BECOMINGS: ON PRIESTHOOD AND PANDEMIC

Photo from Unsplash.

Photo from Unsplash.

It started before
ordination – postponed, half-planned, panicked,
no retreat in cool walls with comfortable, now-familiar silence,
but at home; spiritual accompaniment from clinging four year old.
A new prayer book to try to slip into a new prayer.
Your will be done, Lord, but soon, before the numbers rise like water,
before we are overwhelmed. Again.
Sink me with your sent-down Spirit.

And then, no packed laughing cathedral,
no clustering carefully chosen hands,
no chrism cross on ready palms.
We anoint ourselves, our first priestly act, 
blessing the over-scented oil and whispering to each other 
with tear-filled eyes.
I wonder if those resurrection day women did the same,
the un-needed ointment poured out in joy.
Perhaps.

There have been no hands of blessing laid on newborn heads,
no baptisms.
No bread torn with abundant glee,
no children to shout Amen as they jump the communion line.
I distribute the tiny wafers in silence,
crossing the air with each, in unspoken benediction.
I have taught my unmasked eyes to smile.

I have taught myself to look into the green dot of a camera lens 
to imagine the people behind it,
and those behind them,
the ones alone,
the ones working,
those who just can’t do it right now.
I have taught myself to bless people 
with a transition between images over the words of a hymn
as much as I thought I could bless from the pulpit or in the soup kitchen.
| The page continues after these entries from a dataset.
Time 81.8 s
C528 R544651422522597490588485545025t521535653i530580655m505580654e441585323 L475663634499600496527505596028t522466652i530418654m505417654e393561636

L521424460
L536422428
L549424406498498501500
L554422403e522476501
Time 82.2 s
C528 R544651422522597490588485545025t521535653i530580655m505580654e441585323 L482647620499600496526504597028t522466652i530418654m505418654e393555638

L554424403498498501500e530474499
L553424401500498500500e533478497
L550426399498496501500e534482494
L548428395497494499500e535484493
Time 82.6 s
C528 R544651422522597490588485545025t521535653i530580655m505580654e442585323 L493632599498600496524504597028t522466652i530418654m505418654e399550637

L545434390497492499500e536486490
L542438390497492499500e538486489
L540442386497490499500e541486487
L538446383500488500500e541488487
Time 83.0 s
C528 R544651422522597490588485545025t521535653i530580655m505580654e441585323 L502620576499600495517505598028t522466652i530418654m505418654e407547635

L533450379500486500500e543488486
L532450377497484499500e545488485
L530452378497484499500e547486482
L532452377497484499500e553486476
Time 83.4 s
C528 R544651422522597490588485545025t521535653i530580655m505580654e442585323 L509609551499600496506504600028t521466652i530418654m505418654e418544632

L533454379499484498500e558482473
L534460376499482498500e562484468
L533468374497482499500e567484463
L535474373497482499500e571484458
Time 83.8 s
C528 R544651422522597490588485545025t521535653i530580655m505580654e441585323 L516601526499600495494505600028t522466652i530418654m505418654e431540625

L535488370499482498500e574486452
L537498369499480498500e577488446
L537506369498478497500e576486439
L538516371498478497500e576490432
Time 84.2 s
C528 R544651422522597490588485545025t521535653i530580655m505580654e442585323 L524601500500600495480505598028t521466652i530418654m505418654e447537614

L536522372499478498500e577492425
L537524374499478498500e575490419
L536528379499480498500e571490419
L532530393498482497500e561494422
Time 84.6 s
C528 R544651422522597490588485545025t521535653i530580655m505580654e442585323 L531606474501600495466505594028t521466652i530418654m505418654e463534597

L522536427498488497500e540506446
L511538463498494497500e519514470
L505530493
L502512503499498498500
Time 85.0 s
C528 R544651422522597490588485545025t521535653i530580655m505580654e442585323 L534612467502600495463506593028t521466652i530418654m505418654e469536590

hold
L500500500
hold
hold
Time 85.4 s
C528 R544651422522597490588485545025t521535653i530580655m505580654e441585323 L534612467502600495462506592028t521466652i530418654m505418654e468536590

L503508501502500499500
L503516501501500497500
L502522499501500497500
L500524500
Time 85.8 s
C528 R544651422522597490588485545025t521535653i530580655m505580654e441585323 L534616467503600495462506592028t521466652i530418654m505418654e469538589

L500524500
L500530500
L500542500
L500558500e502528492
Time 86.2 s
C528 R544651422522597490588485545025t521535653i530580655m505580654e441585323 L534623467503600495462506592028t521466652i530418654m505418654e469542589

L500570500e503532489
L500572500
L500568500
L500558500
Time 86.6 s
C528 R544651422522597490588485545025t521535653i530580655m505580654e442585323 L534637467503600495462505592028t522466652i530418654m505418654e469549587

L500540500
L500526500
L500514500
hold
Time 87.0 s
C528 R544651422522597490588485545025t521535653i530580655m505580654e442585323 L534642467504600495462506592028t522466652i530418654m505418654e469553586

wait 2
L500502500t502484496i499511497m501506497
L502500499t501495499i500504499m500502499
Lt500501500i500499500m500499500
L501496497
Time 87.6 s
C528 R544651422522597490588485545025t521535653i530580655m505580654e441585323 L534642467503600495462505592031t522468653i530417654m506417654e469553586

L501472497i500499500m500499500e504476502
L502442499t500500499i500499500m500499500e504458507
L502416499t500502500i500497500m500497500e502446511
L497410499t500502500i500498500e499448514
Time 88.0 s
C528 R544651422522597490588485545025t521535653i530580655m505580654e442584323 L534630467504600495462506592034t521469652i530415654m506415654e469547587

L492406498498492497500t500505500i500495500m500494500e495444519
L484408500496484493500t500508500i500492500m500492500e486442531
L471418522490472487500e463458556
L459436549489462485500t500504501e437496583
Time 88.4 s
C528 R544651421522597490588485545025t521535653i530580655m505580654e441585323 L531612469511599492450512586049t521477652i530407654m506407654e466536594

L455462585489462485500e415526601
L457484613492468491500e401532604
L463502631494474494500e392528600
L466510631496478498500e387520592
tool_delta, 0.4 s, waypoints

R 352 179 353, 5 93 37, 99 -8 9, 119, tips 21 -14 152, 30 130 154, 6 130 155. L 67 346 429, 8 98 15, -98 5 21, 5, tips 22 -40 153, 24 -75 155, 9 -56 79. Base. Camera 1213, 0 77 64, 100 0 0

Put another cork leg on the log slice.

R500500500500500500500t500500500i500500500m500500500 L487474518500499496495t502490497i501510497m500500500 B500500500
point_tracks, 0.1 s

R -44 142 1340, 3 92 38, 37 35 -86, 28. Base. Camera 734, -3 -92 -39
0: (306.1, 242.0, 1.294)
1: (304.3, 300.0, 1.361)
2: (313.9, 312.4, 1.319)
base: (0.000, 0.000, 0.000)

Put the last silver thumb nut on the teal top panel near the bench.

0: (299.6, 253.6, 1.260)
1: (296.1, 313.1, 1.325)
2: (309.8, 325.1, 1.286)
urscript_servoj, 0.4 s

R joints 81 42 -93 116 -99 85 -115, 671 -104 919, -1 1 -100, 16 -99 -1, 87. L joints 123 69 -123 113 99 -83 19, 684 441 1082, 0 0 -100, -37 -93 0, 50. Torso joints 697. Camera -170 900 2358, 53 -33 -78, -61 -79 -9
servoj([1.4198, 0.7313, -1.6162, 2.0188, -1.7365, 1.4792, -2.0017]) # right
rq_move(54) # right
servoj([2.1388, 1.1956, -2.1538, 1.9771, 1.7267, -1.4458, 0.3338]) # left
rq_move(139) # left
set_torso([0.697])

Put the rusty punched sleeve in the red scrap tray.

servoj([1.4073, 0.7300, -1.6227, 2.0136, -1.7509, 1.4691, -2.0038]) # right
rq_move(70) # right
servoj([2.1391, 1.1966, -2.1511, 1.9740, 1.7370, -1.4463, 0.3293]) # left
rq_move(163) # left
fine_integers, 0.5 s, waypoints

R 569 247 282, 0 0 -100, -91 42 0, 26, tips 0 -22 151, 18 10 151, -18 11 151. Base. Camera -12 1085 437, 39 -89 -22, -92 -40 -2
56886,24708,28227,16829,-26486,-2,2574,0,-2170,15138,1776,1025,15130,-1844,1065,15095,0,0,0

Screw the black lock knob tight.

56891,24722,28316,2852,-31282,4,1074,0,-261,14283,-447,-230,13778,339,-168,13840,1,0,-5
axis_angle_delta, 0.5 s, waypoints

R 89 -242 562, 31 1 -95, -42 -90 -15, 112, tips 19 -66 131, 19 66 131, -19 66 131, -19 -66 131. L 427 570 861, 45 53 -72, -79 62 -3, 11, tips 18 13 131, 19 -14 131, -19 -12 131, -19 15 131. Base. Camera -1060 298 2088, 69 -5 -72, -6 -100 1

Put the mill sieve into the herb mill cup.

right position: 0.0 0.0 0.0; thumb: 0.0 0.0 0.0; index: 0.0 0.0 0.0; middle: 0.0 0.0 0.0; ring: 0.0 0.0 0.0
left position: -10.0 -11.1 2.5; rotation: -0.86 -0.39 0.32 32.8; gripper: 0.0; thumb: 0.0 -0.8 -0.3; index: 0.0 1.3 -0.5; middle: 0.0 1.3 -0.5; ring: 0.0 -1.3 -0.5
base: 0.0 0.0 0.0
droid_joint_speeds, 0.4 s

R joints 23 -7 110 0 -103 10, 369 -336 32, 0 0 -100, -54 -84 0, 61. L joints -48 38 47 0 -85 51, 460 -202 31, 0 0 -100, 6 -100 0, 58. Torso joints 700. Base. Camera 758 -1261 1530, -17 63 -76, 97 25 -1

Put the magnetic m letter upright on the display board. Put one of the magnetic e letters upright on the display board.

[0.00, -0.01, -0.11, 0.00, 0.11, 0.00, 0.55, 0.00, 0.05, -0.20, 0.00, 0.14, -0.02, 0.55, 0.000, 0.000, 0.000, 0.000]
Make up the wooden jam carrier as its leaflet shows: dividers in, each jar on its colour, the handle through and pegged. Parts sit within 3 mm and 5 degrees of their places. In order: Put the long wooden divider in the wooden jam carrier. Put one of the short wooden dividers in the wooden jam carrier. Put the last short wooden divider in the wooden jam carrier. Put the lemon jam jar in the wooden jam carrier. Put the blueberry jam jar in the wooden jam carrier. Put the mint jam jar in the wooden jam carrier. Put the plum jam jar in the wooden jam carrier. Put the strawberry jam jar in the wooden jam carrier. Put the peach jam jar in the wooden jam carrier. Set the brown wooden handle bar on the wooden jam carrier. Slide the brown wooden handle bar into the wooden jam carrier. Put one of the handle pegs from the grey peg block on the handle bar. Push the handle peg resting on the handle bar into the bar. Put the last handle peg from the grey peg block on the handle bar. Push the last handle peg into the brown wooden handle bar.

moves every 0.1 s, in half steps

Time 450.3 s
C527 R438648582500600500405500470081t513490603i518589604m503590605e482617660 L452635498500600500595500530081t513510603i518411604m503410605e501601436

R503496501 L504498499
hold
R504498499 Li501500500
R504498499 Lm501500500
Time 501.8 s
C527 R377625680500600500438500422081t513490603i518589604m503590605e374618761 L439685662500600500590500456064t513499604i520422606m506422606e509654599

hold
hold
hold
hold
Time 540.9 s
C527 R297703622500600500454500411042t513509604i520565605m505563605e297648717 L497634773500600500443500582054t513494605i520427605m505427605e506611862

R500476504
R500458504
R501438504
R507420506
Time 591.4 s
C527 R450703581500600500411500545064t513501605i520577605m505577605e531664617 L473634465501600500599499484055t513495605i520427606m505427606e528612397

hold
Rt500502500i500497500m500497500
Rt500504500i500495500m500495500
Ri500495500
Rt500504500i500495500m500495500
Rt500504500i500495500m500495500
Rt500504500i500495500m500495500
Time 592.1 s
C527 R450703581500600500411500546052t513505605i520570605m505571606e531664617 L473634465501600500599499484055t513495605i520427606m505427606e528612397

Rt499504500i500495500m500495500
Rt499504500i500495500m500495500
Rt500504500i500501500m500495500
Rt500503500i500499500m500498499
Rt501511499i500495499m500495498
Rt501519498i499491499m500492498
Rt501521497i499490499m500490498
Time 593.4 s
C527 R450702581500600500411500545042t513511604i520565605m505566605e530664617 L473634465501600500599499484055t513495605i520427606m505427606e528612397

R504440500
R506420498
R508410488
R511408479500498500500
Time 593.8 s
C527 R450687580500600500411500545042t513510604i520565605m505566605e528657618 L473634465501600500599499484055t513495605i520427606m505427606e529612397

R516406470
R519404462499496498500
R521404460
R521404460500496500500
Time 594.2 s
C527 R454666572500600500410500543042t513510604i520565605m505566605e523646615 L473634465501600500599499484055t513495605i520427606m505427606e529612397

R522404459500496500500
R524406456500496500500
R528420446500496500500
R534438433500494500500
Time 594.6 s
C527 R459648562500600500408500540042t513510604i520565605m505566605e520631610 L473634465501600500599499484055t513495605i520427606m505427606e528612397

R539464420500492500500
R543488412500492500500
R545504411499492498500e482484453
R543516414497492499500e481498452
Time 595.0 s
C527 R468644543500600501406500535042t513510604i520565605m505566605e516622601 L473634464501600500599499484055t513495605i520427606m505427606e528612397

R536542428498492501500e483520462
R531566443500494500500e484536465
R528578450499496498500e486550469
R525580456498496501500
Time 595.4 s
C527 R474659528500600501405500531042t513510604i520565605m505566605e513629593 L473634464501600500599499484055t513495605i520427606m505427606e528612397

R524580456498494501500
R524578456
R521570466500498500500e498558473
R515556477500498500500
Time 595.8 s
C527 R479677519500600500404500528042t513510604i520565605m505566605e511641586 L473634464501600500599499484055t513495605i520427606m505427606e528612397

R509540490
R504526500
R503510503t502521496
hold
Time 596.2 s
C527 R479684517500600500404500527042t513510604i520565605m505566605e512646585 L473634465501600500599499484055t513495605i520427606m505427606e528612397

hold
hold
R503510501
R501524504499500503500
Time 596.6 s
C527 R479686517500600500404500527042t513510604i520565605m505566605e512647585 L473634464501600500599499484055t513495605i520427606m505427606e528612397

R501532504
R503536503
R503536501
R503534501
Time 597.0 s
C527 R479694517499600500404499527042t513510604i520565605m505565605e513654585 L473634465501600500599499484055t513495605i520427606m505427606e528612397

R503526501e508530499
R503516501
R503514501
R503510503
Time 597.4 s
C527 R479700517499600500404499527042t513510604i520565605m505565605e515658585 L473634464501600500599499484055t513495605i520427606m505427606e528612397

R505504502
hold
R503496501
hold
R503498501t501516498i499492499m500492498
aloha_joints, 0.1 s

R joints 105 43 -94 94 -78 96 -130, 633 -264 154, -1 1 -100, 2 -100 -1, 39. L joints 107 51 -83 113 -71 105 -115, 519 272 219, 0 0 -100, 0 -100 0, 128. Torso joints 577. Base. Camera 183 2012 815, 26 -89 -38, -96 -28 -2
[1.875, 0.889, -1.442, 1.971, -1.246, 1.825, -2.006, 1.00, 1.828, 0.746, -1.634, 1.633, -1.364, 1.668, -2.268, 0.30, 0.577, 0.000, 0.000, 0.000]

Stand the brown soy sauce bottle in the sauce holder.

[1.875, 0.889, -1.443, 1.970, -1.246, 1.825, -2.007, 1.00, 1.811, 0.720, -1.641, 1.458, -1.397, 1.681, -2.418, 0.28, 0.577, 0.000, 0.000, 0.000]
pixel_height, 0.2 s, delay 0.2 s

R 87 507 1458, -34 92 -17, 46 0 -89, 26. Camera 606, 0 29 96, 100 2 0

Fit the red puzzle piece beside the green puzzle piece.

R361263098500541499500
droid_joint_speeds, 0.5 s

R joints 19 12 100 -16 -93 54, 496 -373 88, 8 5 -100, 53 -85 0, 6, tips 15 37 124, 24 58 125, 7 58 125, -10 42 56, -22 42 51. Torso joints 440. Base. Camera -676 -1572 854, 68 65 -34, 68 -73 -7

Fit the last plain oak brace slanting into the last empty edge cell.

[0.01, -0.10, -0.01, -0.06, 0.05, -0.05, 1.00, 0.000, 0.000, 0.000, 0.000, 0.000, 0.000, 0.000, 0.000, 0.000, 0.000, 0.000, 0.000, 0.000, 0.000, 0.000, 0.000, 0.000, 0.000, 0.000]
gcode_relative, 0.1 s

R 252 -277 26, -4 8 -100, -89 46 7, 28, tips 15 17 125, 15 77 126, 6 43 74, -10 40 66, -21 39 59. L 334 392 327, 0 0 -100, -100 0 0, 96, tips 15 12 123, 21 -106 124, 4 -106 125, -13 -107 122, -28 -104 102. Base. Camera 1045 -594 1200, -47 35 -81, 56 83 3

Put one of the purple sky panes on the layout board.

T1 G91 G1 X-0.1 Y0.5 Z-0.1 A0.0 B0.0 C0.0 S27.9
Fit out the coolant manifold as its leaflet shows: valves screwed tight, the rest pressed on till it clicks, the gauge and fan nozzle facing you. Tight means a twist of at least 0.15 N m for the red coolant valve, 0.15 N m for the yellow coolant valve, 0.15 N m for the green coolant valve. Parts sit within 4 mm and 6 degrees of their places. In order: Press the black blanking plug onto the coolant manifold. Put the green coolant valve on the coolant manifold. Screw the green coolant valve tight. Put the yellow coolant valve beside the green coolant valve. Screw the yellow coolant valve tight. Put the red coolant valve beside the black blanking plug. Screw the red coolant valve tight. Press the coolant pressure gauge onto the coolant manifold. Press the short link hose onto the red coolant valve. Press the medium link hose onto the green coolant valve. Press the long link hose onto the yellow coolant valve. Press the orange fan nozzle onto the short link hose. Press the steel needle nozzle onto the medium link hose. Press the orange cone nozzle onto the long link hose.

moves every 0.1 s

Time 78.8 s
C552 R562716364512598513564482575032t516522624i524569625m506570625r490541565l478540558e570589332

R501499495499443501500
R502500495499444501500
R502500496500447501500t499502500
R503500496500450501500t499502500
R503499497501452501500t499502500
I have blessed Christingles in giddy Christmas-Eve homes
from an empty church,
and hoped that it would mean something.
I have felt the weight of this priestly yoke,
as I take bread and wine for all,
never thinking set apart would feel so alone.
I have sat in the garden,
where, sometimes, I think God walks,
and prayed.
I am uprooted
and I have started to grow again.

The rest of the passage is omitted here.